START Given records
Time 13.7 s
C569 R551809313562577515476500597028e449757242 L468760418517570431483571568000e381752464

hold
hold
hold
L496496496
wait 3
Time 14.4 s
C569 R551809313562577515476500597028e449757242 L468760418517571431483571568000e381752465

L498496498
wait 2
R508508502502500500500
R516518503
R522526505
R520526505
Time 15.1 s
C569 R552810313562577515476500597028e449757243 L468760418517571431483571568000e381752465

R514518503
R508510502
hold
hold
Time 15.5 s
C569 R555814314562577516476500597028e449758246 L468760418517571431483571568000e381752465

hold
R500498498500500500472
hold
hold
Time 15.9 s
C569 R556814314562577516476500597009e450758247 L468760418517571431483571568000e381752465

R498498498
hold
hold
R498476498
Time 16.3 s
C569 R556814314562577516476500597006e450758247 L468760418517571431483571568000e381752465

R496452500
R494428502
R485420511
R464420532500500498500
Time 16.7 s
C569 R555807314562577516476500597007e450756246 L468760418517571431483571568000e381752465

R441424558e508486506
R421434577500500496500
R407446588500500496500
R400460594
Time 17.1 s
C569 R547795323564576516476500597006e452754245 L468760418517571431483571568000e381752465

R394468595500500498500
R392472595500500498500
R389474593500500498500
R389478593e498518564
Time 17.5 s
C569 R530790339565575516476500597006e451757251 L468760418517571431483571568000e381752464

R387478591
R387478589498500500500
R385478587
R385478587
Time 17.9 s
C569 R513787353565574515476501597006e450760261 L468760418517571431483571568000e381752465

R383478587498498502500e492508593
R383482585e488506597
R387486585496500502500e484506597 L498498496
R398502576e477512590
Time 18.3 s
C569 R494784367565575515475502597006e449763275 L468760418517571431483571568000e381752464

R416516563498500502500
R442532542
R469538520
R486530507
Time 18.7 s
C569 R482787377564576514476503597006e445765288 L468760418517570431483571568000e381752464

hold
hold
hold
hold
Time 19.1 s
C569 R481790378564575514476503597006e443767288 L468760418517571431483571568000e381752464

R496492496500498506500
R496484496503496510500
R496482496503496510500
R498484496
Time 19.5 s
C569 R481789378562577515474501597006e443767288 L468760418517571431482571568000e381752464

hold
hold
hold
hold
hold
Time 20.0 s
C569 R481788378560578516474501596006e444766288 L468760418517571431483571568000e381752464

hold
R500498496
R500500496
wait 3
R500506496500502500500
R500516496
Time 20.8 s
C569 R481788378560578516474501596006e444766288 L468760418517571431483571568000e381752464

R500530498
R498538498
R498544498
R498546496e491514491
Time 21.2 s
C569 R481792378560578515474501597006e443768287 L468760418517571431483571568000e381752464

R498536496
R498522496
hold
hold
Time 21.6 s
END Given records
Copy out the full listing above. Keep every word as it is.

Time 13.7 s
C569 R551809313562577515476500597028e449757242 L468760418517570431483571568000e381752464

hold
hold
hold
L496496496
wait 3
Time 14.4 s
C569 R551809313562577515476500597028e449757242 L468760418517571431483571568000e381752465

L498496498
wait 2
R508508502502500500500
R516518503
R522526505
R520526505
Time 15.1 s
C569 R552810313562577515476500597028e449757243 L468760418517571431483571568000e381752465

R514518503
R508510502
hold
hold
Time 15.5 s
C569 R555814314562577516476500597028e449758246 L468760418517571431483571568000e381752465

hold
R500498498500500500472
hold
hold
Time 15.9 s
C569 R556814314562577516476500597009e450758247 L468760418517571431483571568000e381752465

R498498498
hold
hold
R498476498
Time 16.3 s
C569 R556814314562577516476500597006e450758247 L468760418517571431483571568000e381752465

R496452500
R494428502
R485420511
R464420532500500498500
Time 16.7 s
C569 R555807314562577516476500597007e450756246 L468760418517571431483571568000e381752465

R441424558e508486506
R421434577500500496500
R407446588500500496500
R400460594
Time 17.1 s
C569 R547795323564576516476500597006e452754245 L468760418517571431483571568000e381752465

R394468595500500498500
R392472595500500498500
R389474593500500498500
R389478593e498518564
Time 17.5 s
C569 R530790339565575516476500597006e451757251 L468760418517571431483571568000e381752464

R387478591
R387478589498500500500
R385478587
R385478587
Time 17.9 s
C569 R513787353565574515476501597006e450760261 L468760418517571431483571568000e381752465

R383478587498498502500e492508593
R383482585e488506597
R387486585496500502500e484506597 L498498496
R398502576e477512590
Time 18.3 s
C569 R494784367565575515475502597006e449763275 L468760418517571431483571568000e381752464

R416516563498500502500
R442532542
R469538520
R486530507
Time 18.7 s
C569 R482787377564576514476503597006e445765288 L468760418517570431483571568000e381752464

hold
hold
hold
hold
Time 19.1 s
C569 R481790378564575514476503597006e443767288 L468760418517571431483571568000e381752464

R496492496500498506500
R496484496503496510500
R496482496503496510500
R498484496
Time 19.5 s
C569 R481789378562577515474501597006e443767288 L468760418517571431482571568000e381752464

hold
hold
hold
hold
hold
Time 20.0 s
C569 R481788378560578516474501596006e444766288 L468760418517571431483571568000e381752464

hold
R500498496
R500500496
wait 3
R500506496500502500500
R500516496
Time 20.8 s
C569 R481788378560578516474501596006e444766288 L468760418517571431483571568000e381752464

R500530498
R498538498
R498544498
R498546496e491514491
Time 21.2 s
C569 R481792378560578515474501597006e443768287 L468760418517571431483571568000e381752464

R498536496
R498522496
hold
hold
Time 21.6 s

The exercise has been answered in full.